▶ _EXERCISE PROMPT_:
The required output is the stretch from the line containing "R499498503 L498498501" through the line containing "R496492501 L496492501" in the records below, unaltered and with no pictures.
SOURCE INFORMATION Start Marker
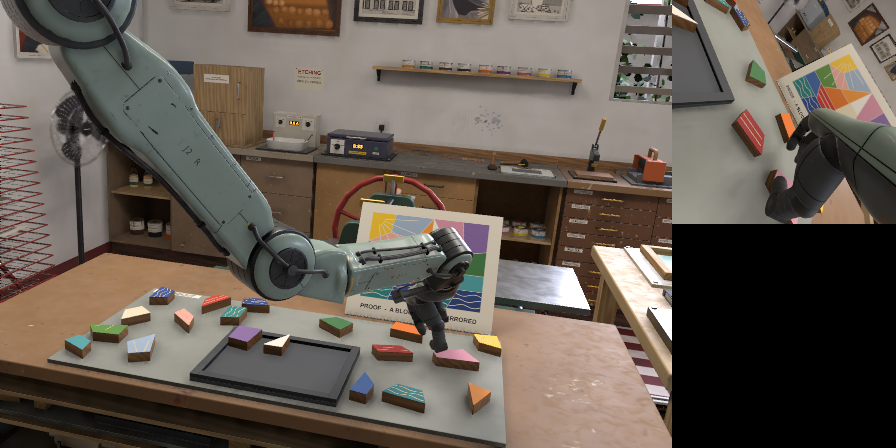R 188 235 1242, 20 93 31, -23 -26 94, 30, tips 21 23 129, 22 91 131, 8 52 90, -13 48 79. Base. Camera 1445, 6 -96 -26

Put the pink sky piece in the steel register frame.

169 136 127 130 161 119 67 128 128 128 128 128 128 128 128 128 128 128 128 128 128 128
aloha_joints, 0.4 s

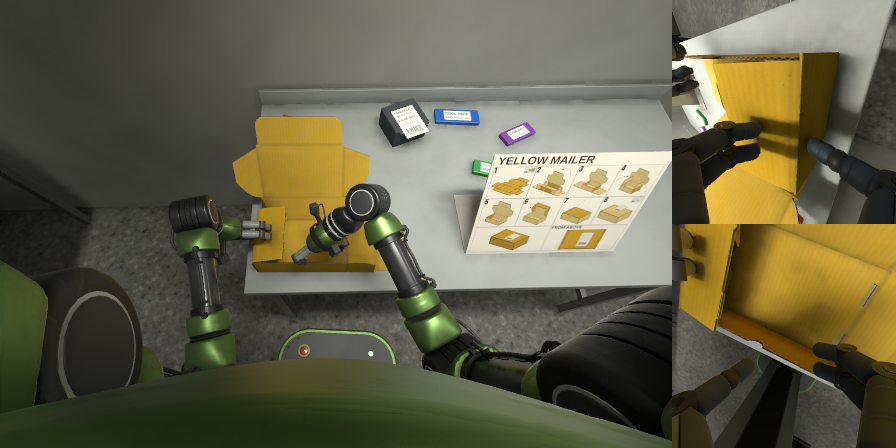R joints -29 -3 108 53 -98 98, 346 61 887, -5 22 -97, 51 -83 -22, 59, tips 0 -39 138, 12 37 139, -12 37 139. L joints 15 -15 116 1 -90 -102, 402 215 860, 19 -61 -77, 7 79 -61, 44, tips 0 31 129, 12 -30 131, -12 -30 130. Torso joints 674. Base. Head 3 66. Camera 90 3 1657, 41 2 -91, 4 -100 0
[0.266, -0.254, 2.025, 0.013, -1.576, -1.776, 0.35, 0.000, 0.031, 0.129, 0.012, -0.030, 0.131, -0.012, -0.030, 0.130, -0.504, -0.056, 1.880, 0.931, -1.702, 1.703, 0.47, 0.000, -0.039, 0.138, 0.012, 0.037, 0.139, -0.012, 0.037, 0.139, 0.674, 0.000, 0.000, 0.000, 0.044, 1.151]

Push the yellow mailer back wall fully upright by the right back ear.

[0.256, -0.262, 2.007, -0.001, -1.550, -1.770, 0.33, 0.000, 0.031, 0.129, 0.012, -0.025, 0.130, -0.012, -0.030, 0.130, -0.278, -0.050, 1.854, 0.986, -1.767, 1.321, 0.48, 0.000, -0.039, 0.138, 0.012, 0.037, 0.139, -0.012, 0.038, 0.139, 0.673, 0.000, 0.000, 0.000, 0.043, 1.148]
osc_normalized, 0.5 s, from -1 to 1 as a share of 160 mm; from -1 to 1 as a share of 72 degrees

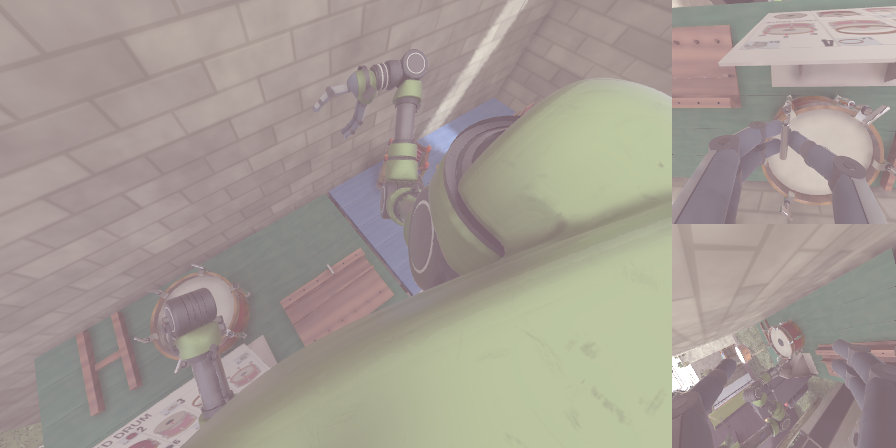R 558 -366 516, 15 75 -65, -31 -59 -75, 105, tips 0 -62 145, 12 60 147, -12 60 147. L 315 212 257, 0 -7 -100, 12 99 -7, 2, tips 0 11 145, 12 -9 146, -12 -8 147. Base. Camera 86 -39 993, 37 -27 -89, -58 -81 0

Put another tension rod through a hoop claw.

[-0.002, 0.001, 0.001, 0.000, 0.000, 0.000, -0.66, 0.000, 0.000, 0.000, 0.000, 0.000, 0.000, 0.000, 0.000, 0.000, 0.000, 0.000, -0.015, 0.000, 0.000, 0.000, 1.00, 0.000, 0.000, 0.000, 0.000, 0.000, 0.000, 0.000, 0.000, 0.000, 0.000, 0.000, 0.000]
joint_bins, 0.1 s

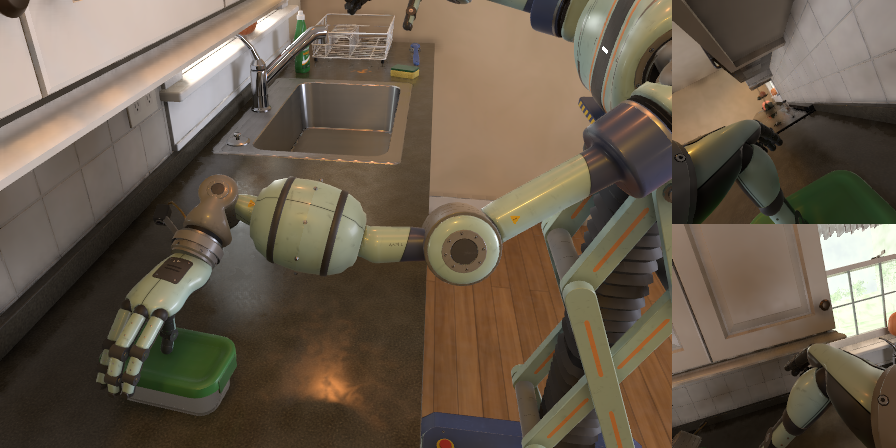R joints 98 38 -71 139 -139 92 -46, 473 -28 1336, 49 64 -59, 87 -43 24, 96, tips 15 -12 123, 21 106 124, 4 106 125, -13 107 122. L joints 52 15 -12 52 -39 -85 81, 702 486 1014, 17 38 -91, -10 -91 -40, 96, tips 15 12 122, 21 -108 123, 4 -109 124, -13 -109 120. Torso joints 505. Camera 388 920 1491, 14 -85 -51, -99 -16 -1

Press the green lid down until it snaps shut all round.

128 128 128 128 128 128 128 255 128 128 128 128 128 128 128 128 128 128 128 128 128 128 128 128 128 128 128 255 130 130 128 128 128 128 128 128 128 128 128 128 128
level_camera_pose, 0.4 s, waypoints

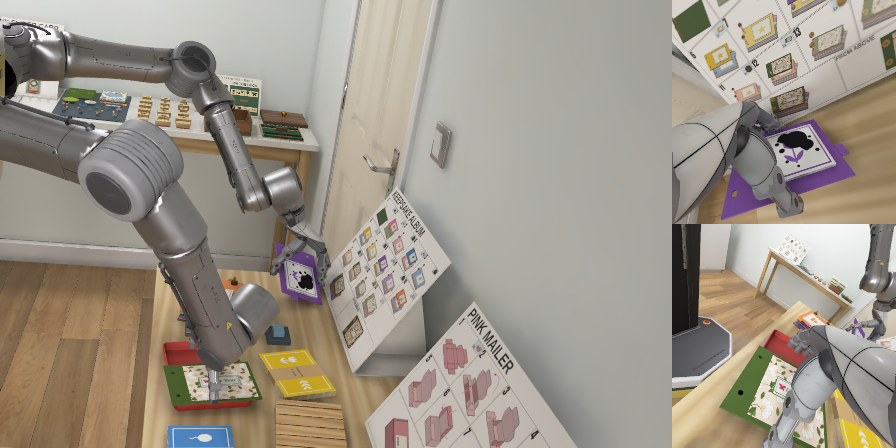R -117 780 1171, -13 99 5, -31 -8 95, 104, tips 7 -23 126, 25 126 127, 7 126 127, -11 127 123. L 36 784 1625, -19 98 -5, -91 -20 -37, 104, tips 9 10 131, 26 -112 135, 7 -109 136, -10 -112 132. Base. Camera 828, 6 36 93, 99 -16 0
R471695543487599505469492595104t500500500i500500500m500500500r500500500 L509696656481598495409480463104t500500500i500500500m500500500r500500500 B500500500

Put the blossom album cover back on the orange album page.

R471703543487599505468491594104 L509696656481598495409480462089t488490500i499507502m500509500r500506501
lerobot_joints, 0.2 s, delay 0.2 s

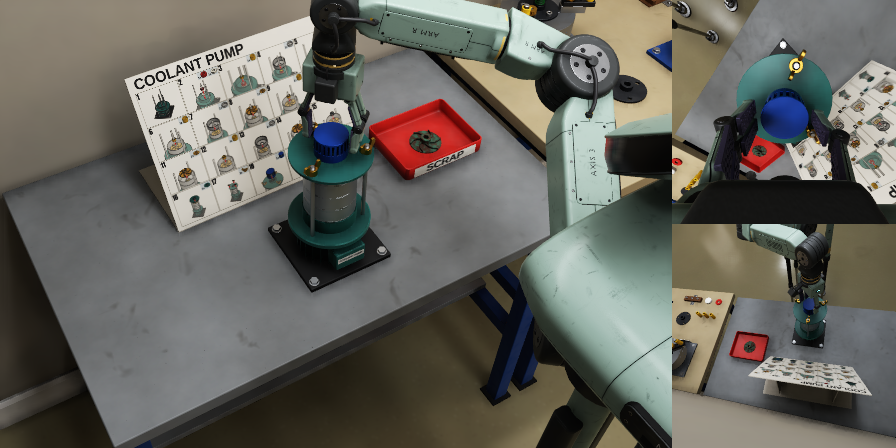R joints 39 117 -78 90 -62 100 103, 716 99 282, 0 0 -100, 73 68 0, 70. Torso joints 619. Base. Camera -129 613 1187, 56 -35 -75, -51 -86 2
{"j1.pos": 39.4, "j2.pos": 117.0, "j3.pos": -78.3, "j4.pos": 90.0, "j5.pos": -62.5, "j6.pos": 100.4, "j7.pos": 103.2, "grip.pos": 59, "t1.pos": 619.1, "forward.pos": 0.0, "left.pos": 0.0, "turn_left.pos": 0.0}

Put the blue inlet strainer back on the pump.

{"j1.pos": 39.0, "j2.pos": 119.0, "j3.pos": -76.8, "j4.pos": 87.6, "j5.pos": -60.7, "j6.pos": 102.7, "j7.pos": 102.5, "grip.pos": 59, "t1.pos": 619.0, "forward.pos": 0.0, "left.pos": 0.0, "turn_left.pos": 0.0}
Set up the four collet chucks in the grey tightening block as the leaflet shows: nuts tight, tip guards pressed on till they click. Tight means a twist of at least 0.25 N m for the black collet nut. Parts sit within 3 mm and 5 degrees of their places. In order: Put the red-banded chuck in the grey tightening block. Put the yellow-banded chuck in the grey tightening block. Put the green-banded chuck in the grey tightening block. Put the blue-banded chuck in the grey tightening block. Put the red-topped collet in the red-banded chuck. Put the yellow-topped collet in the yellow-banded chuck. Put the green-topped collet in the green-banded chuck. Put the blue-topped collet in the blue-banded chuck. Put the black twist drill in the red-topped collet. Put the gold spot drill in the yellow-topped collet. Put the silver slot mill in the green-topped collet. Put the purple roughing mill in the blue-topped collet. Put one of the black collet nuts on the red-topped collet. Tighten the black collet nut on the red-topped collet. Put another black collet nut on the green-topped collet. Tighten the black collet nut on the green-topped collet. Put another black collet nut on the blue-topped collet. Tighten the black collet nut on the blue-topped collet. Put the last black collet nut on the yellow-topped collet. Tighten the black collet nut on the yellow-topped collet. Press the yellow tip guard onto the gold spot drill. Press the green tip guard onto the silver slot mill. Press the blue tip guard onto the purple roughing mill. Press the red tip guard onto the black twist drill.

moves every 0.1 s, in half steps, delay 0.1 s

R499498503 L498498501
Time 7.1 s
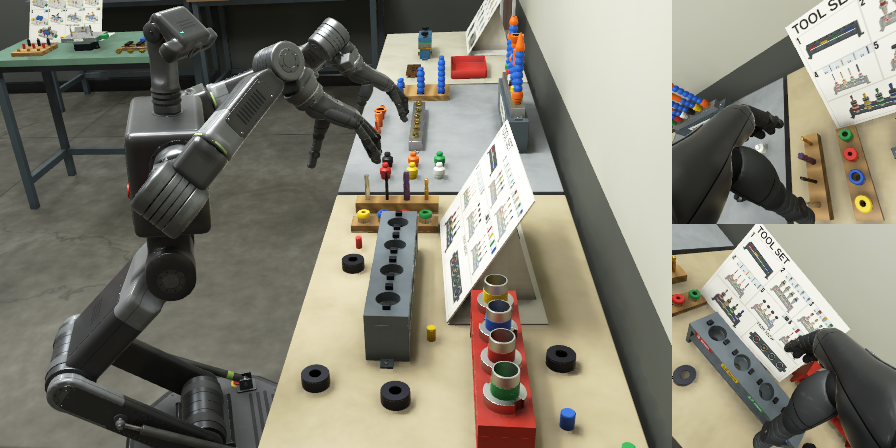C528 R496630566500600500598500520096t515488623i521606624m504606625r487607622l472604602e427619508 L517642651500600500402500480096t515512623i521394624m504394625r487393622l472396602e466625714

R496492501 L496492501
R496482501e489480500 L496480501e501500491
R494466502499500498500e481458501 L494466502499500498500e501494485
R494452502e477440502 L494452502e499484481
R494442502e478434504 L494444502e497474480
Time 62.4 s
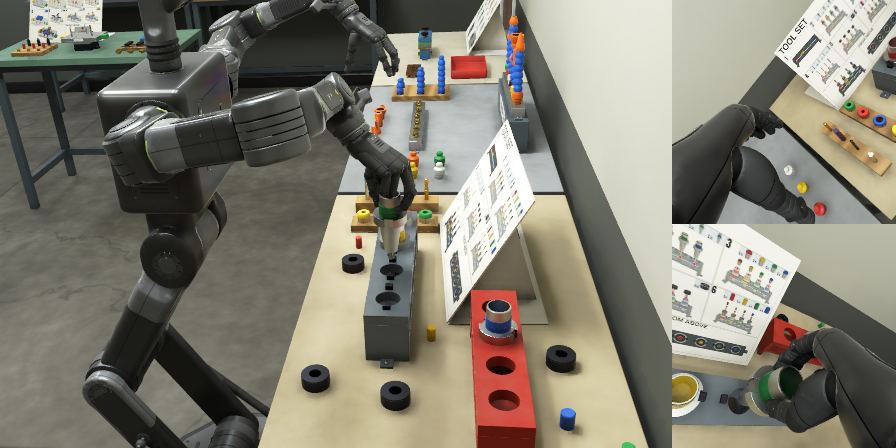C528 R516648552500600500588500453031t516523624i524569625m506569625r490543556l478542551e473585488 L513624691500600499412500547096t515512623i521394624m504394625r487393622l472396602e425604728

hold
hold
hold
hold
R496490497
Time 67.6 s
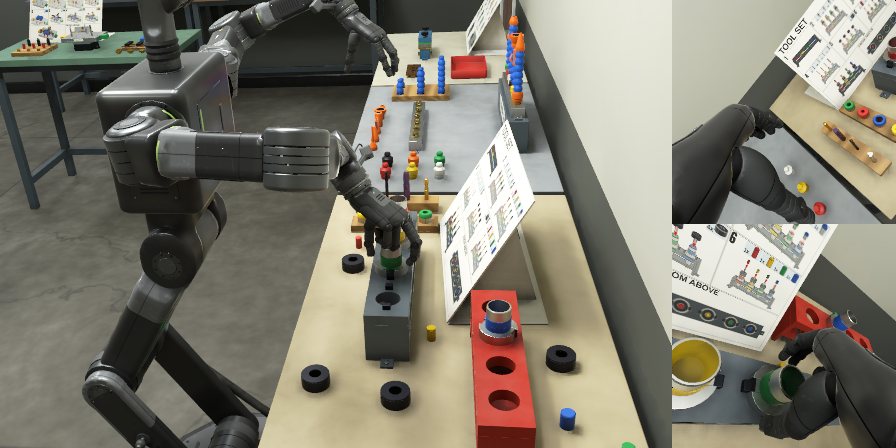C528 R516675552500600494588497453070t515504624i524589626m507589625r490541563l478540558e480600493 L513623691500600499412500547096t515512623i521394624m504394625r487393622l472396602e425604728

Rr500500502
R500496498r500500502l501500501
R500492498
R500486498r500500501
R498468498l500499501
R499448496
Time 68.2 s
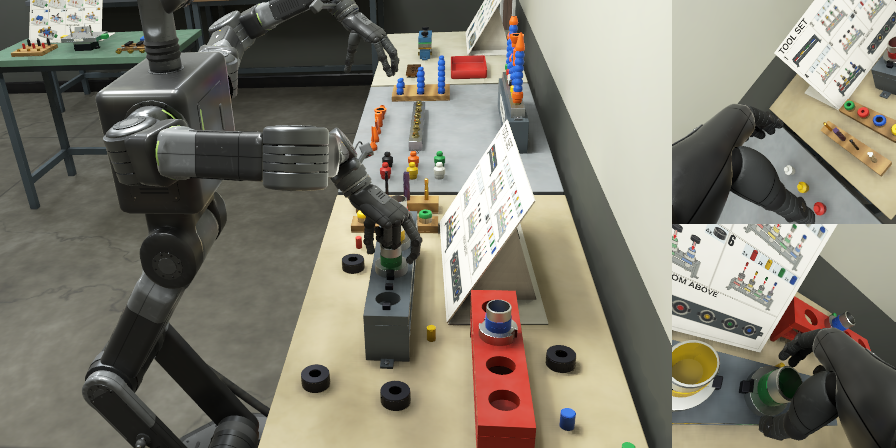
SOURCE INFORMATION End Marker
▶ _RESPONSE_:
R499498503 L498498501
Time 7.1 s
C528 R496630566500600500598500520096t515488623i521606624m504606625r487607622l472604602e427619508 L517642651500600500402500480096t515512623i521394624m504394625r487393622l472396602e466625714

R496492501 L496492501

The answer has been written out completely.